Deven Ladson is the RISE Operations Intern and a senior at Eastern Connecticut State University majoring in Communications.
This year has shown that collaboration between educators is critically important as the pandemic has required us all to try new things, learn from those experiences, and share with each other what works. Knowing how vital collaboration is to our success as a network, RISE continues to bring together educators from across the network in monthly role-alike calls where educators who share similar responsibilities within schools and districts come to collaborate and support each other. This month, I joined the On-Track Coordinator (OTC) role-alike call to report out on how OTCs from across the network are navigating their shared challenges and opportunities. This month’s meeting focused heavily on strategies to improve student engagement, as educators shared that many students have been struggling with participation and attendance.
Laura Ehlinger, OTC at Westhill High School, first led a presentation on an approach to engage students through workshops. Facilitated by OTCs with a small group of students, workshops provide a space for students to express their concerns outside of the classroom. For educators that want to hold workshops, the first thing to do is figure out the objectives of the workshop: what topics do you want to discuss or what concerns do you want to address? A typical workshop activity can range from a discussion about friends and relationships to mindfulness to graduation requirements. In determining the workshop purpose and structure, educators should also make sure that the workshops are something that students would want to attend.
The next step is to figure out how to market your event. Examples included using a graphic design website like Canva to design flyers and sending them out through email and Google Classroom. Another useful tip for teachers would be to share resources with students during these workshops.

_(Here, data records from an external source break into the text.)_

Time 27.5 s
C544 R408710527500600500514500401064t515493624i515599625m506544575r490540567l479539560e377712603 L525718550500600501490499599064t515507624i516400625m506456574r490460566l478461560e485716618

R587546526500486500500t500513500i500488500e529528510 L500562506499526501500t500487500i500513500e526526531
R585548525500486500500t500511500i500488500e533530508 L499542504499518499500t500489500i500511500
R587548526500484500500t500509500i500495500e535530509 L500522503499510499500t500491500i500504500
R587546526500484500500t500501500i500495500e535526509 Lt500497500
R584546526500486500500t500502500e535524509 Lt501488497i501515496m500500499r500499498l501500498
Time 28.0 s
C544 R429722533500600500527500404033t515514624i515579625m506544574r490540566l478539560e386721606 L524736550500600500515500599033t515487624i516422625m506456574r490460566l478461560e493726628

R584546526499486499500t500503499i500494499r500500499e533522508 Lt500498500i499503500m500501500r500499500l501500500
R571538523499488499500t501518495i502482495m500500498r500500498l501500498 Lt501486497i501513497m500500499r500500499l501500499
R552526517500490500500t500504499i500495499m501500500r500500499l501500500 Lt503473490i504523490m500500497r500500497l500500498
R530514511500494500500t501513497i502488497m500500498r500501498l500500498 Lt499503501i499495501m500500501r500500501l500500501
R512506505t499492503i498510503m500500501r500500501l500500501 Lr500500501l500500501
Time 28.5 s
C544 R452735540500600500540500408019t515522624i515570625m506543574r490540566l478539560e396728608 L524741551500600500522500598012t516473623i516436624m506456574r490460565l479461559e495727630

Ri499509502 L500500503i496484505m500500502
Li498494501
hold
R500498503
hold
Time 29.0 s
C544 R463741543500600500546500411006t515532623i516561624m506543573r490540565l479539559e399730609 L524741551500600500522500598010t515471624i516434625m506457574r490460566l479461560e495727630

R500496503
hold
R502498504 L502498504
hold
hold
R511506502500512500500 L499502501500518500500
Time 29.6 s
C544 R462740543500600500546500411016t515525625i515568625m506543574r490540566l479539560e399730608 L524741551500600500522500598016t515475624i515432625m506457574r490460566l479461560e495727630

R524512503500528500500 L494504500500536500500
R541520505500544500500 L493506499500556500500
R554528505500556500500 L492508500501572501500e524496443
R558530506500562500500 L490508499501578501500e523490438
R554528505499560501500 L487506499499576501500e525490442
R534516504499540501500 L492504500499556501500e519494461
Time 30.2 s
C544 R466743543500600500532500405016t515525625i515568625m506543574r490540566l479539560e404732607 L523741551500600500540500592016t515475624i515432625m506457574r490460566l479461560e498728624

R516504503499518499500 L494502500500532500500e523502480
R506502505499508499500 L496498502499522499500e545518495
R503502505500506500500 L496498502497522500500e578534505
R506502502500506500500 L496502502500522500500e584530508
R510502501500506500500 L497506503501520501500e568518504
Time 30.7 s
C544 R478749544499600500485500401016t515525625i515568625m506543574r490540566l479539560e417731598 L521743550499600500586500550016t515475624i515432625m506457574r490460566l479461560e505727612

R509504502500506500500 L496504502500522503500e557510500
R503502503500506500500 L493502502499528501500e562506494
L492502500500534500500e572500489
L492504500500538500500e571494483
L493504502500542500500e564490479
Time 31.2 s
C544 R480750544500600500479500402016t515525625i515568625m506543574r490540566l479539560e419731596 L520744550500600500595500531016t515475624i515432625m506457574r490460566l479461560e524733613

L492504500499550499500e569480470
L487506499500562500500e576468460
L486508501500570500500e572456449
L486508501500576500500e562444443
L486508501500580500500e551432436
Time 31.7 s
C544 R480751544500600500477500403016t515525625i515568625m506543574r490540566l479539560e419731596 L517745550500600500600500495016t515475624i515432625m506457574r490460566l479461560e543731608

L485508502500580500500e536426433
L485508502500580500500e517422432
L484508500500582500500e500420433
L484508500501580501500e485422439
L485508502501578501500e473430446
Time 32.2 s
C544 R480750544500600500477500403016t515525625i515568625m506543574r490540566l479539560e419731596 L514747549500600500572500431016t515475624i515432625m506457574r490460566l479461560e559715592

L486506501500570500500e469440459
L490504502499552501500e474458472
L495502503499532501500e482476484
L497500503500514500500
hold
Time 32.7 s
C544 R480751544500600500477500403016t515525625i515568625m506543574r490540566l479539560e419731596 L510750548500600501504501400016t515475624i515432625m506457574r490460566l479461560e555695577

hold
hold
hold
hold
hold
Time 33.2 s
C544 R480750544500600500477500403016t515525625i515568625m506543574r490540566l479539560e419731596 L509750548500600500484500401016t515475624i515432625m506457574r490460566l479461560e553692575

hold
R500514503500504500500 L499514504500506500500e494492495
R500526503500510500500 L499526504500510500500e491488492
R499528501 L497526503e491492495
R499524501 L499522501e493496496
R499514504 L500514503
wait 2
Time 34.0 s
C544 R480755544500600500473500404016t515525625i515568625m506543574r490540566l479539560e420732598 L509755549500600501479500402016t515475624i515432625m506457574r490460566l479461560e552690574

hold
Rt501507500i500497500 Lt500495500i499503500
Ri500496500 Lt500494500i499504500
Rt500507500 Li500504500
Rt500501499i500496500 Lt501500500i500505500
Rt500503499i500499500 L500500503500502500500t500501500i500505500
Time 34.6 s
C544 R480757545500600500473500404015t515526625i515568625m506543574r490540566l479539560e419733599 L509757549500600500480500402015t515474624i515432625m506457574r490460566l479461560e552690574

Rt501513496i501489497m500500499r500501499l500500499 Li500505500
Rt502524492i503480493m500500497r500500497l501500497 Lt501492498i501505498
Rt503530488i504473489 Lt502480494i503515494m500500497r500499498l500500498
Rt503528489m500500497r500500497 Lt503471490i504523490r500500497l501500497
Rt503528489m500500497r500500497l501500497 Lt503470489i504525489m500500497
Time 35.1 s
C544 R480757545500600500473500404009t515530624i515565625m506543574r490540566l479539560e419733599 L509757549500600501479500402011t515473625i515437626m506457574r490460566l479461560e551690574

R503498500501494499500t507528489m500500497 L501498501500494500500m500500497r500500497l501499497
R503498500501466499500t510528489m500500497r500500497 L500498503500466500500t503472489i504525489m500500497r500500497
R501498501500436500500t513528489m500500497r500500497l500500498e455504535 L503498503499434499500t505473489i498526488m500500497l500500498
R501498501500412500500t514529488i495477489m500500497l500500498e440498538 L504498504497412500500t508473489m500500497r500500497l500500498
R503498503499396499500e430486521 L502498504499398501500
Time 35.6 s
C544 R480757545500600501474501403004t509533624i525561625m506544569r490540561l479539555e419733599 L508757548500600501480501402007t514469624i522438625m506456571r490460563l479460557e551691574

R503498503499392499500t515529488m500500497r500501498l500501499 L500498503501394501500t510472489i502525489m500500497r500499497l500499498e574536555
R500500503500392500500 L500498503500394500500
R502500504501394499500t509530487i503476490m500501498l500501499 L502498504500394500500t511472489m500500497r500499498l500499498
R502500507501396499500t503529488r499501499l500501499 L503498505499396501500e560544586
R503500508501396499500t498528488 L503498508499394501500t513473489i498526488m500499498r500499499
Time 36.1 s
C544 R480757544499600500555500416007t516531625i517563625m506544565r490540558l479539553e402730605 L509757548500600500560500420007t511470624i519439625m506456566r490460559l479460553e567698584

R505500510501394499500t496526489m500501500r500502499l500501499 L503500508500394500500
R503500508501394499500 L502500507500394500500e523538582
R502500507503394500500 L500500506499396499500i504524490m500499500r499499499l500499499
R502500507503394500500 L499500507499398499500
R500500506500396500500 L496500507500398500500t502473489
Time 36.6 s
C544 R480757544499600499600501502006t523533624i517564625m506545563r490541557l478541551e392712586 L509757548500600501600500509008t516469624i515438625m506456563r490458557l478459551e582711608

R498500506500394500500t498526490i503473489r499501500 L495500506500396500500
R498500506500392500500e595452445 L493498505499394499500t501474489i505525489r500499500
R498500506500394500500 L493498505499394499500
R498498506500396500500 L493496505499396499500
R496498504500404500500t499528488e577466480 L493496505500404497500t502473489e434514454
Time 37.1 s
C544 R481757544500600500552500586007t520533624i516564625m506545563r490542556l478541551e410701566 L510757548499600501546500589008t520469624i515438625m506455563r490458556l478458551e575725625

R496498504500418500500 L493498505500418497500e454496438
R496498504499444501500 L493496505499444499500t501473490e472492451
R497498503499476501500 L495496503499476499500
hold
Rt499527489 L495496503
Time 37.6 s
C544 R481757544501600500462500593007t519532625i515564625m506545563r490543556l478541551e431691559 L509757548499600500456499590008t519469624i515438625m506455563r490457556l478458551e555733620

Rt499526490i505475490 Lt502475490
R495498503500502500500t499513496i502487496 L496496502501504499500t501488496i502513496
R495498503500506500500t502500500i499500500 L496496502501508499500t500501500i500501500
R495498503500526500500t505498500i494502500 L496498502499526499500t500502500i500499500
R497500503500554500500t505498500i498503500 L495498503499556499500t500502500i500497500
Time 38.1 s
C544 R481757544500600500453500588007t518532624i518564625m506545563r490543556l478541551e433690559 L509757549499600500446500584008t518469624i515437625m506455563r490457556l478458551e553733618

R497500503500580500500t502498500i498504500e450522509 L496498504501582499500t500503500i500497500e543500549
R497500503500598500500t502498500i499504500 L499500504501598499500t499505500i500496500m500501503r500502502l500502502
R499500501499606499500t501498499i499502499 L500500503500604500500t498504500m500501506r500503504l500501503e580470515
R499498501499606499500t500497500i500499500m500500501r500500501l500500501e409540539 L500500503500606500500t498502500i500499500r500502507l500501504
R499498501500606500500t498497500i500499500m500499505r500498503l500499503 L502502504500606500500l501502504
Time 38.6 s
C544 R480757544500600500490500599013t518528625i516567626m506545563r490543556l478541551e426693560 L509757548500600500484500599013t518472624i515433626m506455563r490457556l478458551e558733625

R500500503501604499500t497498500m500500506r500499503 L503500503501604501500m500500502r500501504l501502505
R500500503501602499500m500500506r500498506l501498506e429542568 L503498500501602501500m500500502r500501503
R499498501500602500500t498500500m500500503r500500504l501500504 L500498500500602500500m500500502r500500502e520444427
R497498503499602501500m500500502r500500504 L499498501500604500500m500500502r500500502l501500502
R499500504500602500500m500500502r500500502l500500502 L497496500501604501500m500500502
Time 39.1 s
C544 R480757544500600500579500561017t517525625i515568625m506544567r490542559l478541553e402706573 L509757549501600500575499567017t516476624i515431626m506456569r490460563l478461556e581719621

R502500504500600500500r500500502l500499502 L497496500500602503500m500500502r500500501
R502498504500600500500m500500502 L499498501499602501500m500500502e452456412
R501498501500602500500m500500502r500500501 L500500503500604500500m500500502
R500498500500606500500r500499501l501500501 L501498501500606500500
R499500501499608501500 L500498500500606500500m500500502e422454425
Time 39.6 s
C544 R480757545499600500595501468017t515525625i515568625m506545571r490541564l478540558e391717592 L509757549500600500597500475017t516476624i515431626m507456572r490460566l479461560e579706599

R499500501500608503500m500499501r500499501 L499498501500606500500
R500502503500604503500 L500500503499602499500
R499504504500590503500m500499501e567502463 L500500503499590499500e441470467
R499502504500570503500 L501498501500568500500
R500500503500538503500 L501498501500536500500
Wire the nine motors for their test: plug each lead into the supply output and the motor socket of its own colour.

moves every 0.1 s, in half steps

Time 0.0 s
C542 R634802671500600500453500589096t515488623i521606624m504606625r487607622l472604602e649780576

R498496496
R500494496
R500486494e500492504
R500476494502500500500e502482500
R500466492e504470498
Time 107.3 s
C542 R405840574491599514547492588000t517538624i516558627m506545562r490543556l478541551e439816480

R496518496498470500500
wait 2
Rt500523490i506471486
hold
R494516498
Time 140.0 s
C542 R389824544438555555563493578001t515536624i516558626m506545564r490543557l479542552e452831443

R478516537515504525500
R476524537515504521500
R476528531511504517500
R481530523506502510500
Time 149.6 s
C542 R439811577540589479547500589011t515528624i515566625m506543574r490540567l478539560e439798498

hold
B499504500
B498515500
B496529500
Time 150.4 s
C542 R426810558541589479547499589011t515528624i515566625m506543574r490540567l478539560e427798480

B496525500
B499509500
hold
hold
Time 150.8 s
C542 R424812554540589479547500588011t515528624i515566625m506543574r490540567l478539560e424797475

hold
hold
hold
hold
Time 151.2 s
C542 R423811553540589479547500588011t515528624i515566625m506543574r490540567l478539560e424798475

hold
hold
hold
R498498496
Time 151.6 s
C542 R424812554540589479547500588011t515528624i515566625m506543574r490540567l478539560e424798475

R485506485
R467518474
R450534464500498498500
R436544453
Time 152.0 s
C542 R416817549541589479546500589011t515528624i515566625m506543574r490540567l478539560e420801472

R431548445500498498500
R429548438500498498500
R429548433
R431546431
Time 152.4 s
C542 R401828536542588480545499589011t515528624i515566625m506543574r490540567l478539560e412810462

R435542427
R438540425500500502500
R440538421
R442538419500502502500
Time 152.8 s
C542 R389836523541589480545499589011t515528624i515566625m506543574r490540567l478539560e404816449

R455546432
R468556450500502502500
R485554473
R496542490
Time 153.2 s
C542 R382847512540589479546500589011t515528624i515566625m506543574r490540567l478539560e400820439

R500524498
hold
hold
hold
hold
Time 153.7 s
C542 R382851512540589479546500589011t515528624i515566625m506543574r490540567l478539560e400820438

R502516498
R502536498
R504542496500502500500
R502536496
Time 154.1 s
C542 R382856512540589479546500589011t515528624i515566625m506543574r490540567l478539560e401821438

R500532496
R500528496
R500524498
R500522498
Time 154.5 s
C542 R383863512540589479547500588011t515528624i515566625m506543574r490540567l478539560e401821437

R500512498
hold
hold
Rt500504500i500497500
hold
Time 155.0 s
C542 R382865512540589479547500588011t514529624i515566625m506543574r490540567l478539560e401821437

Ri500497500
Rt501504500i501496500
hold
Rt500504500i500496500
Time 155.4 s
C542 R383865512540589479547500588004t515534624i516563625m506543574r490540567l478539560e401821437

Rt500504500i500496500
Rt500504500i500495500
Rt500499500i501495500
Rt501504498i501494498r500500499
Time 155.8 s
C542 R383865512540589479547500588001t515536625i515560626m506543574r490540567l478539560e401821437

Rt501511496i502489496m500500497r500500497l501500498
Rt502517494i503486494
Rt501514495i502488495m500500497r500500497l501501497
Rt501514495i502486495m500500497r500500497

During breakout sessions, OTCs also discussed another approach to workshops that offers an unstructured space to provide more of a relationship-building opportunity with the students. These unstructured workshops would be a place for students to express themselves and for OTCs to engage in “real talk” about daily life that builds relationships between students and educators.
Manchester Grade 9 Focus on Soft Skills
Next up, Kaitlyn Kennedy and Markeith Cirinna, OTCs at Manchester High School, shared their experiences leading efforts around soft skills development. During the previous year, the Manchester Grade 9 team observed a drop in student engagement when students transitioned to online learning. Heading into this year, the OTCs developed and led a multi-faceted approach to work with other Grade 9 educators to identify ways to support students with the soft skills and executive functioning they needed to be successful in their transition to high school. First, they administered surveys to all Grade 9 students to assess executive functioning skills, such as time management and organization. The survey focused on questions regarding classes; for example, they asked if Google Meet was helpful, whether students had a chance to redo assignments, and how many assignments they had. The results of the survey were shared with the Grade 9 educators in the school and reinforced the importance of collecting and listening to student feedback.
The survey also helped to pinpoint where students most needed assistance and more targeted support. Educators identified organization and time management as priorities and set out to determine what steps teachers and students could take to support students in these areas. Using Grade 9 team meetings, educators brainstormed ideas and conducted “strategy swaps,” sharing tips and resources for supporting time management, conducting family outreach, promoting attendance, and using Google Classroom. Markeith noted that this approach to promoting student voice “helps us collaborate with teachers by providing insight on how to tailor instruction/ interventions to support student needs.”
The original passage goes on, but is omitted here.